Cela revient à considérer le premier niveau comme niveau de référence et à établir tous les contrastes par rapport à ce niveau de référence. C’est une situation que l’on rencontre fréquemment lorsque nos testons l’effet de différents médicaments ou de différents traitement par rapport à un contrôle (pas de traitement, ou placebo). La matrice de contrastes correspondante, dans un cas où on aurait trois traitements en plus du contrôle (donc, notre variable factor à quatre niveaux) s’obtient facilement dans R à l’aide de la fonction contr.treatment() :

contr.treatment(4)
#   2 3 4
# 1 0 0 0
# 2 1 0 0
# 3 0 1 0
# 4 0 0 1

Les lignes de cette matrice sont numérotées de 1 à 4. Elles correspondent aux quatre niveaux de notre variable factor, avec le niveau 1 qui doit nécessairement correspondre à la situation de référence, donc au contrôle.

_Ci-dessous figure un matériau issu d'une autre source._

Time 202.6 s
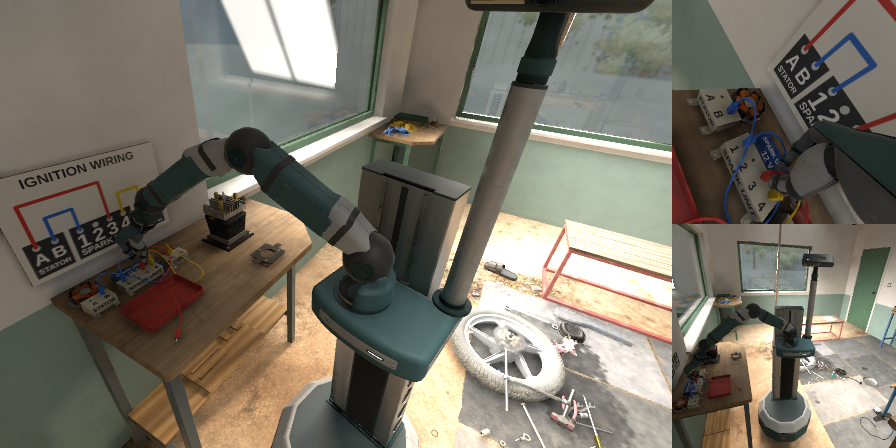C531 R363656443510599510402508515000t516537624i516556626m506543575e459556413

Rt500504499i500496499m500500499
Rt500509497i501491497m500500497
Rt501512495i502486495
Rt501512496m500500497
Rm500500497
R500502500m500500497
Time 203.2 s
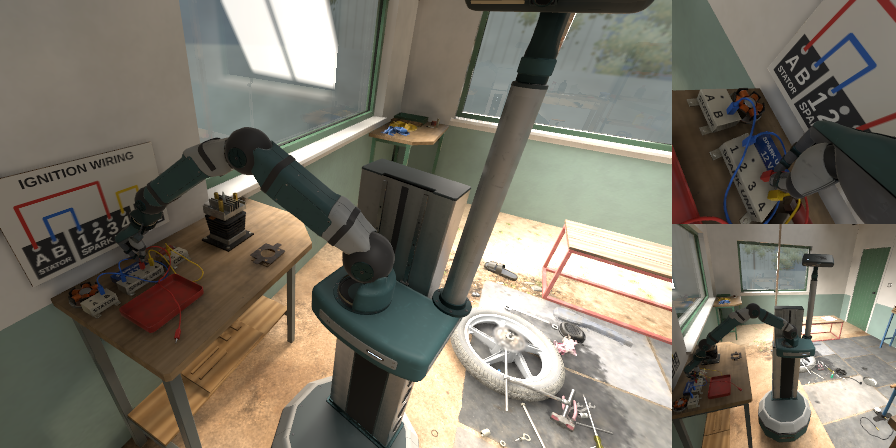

Les colonnes de cette matrice correspondent aux trois variables indicatrices \(I_1\), \(I_2\) et \(I_3\) de l’équation au dessus. Nous voyons que pour une individu contrôle, de niveau 1, les trois \(I_i\) prennent la valeur 0. Nous sommes bien dans la situation de référence. En d’autres terme, le modèle de base est ajusté sur la moyenne des individus contrôle. Notre modèle se réduit à : \(y = \beta_1 + \epsilon\). Donc, seule la moyenne des individus contrôles, \(\beta_1\) est considérée, en plus des résidus \(\epsilon\) bien sûr.

Pour le niveau deux, nous observons que \(I_2\) vaut 1 et les deux autres \(I_i\) valent 0. Donc, cela revient à considérer un décalage constant \(\beta_2\) appliqué par rapport au modèle de référence matérialisé par \(\beta_1\). En effet, notre équation se réduit dans ce cas à : \(y = \beta_1 + \beta_2 + \epsilon\).

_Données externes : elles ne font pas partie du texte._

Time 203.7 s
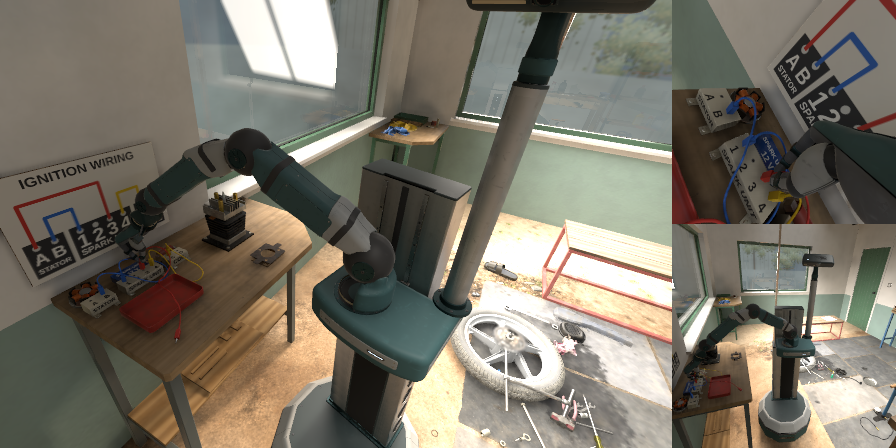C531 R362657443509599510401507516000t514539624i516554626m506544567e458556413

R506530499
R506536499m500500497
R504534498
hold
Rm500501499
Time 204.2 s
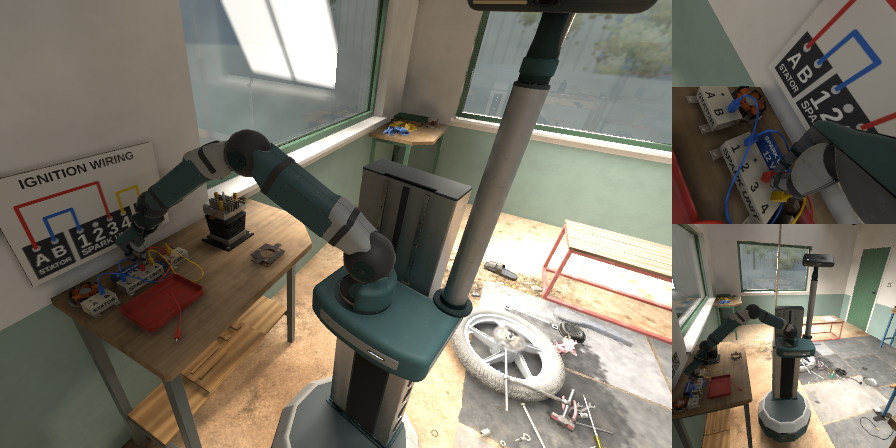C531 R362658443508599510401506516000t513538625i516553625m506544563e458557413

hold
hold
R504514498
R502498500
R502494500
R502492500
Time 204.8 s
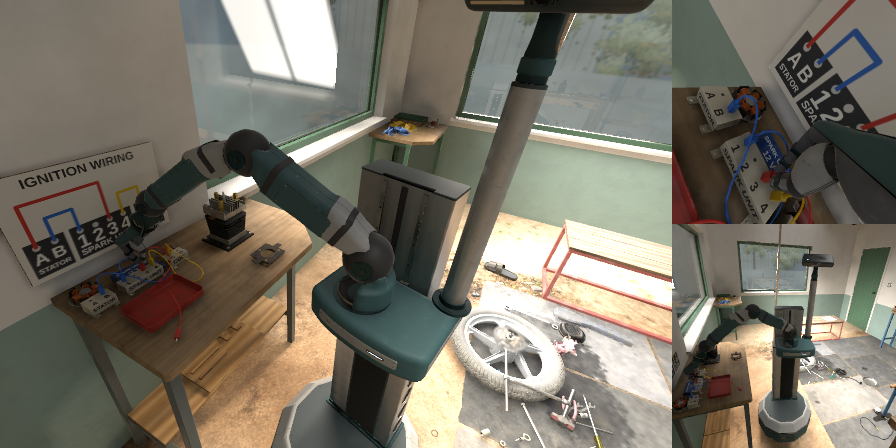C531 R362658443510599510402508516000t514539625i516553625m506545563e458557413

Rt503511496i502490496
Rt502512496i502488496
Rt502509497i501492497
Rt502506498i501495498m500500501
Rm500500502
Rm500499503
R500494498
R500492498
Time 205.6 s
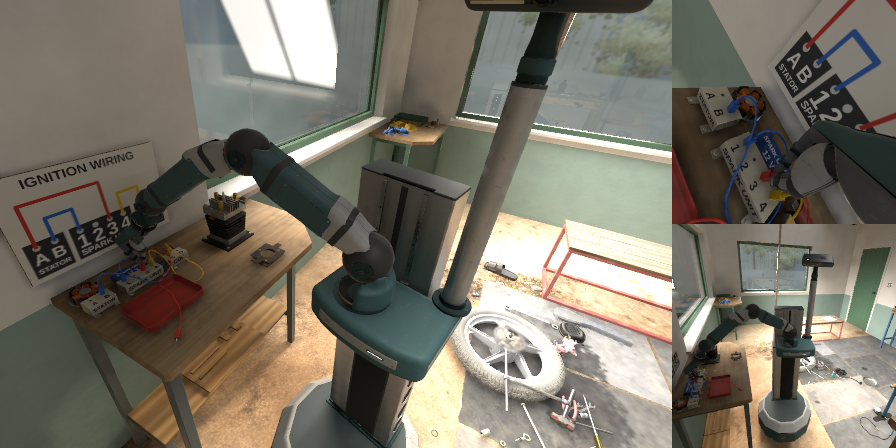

Le même raisonnement peut être fait pour les niveaux 3 et 4, avec des décalages constants par rapport à la situation contrôle de respectivement \(\beta_3\) et \(\beta_4\).

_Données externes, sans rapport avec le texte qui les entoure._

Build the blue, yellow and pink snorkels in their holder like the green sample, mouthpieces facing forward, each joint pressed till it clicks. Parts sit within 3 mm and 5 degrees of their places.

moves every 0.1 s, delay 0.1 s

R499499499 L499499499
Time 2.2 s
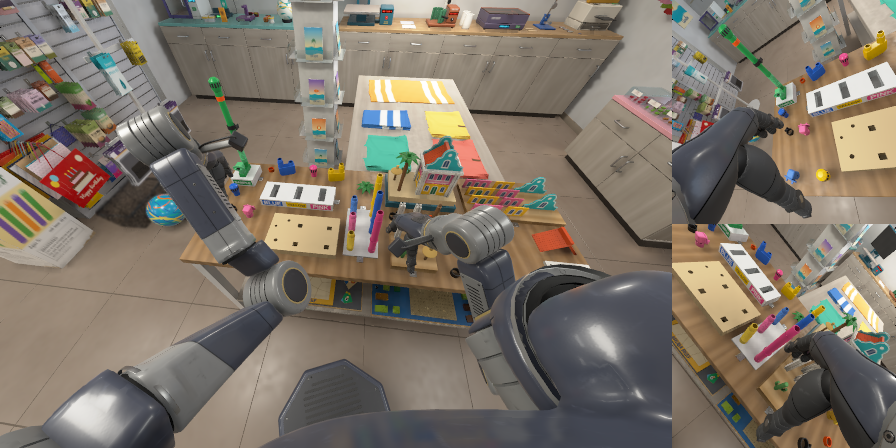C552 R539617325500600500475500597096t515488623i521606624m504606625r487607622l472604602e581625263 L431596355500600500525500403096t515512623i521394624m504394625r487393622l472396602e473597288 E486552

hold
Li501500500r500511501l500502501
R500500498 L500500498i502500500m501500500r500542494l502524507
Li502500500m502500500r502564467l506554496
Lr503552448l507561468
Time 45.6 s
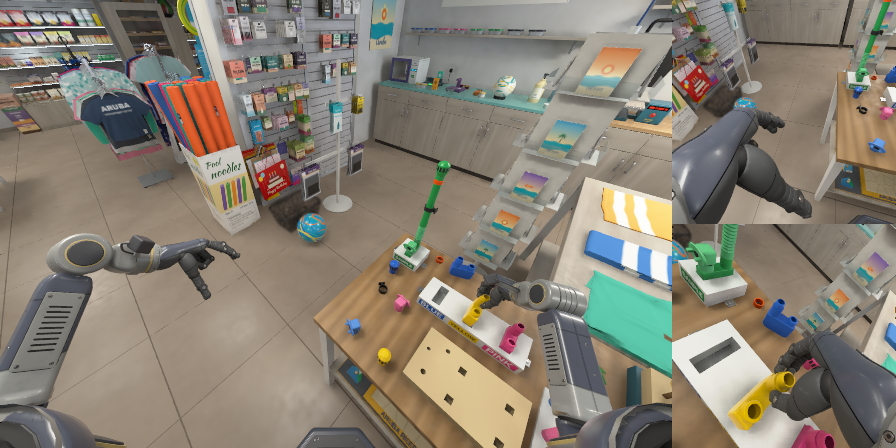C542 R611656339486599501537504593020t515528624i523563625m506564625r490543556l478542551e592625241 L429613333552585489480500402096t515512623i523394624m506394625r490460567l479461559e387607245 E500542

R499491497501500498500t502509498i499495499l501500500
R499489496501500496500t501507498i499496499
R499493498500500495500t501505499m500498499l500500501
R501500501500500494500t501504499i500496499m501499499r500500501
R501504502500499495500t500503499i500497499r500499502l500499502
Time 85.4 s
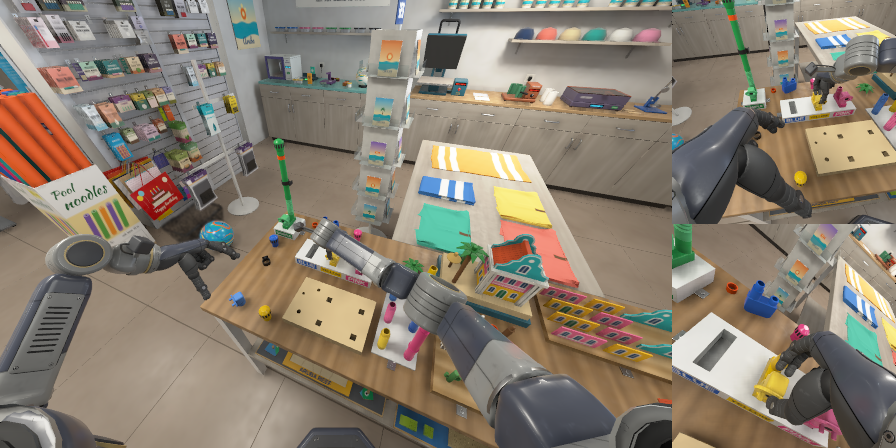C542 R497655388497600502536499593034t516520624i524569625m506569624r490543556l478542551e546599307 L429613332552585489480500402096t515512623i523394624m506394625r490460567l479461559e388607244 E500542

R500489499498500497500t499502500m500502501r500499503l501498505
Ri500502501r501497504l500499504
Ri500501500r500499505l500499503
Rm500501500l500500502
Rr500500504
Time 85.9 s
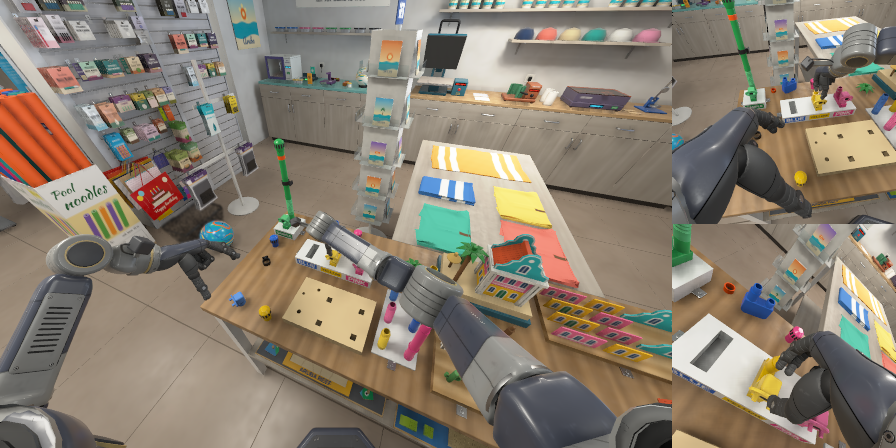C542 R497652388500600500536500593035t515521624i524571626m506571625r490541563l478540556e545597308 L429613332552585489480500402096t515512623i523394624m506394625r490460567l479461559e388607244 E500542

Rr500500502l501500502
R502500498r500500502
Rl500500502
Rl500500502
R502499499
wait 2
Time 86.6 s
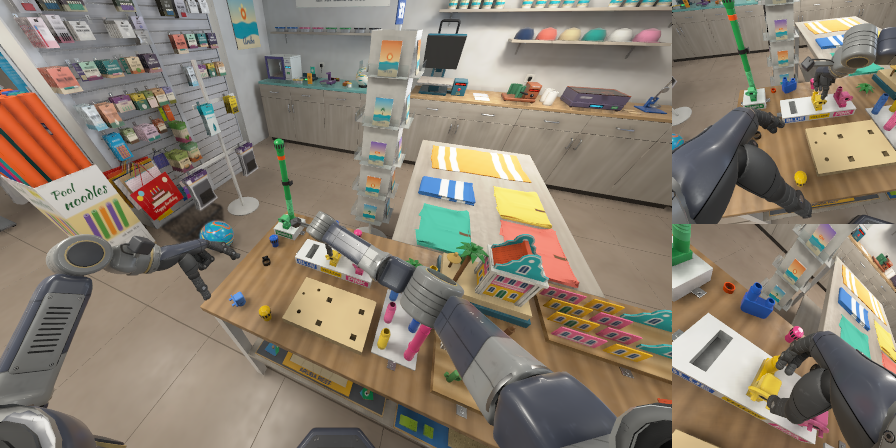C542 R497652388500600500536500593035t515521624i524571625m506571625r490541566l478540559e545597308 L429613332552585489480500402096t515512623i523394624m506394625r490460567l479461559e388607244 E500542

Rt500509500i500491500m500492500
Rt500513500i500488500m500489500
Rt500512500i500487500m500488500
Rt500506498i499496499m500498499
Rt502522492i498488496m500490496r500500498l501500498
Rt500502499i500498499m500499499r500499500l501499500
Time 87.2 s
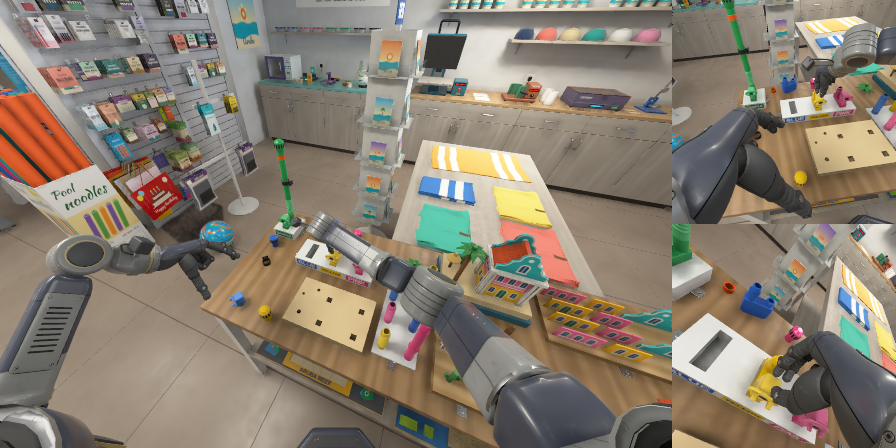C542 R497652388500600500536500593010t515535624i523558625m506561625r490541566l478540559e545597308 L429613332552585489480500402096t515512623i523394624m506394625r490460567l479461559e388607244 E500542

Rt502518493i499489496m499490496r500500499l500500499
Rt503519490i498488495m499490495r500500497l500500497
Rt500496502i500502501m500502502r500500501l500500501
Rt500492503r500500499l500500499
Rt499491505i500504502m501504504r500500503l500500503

En d’autres termes, les contrastes qui sont construits ici font tous référence au contrôle, et chaque médicament est explicitement comparé au contrôle (mais les médicaments ne sont pas comparés entre eux). Nous voyons donc que les variables indicatrices et la matrice de contrastes permettent de spécifier quelles sont les contrastes pertinents et éliminent ceux qui ne le sont pas (nous n’utilisons donc pas systématiquement toutes les comparaisons deux à deux des différents niveaux6).

3.3.1 Contraste orthogonaux

Les contrastes doivent être de préférence orthogonaux par rapport à l’ordonnée à l’origine, ce qui signifie que la somme de leurs pondérations doit être nulle pour tous les contrastes définis (donc, en colonnes). Bien que n’étant pas obligatoire, cela confère des propriétés intéressantes au modèle (l’explication et la démonstration sortent du cadre de ce cours). Or, les contrastes de type traitement ne sont pas orthogonaux puisque toutes les sommes par colonnes vaut un.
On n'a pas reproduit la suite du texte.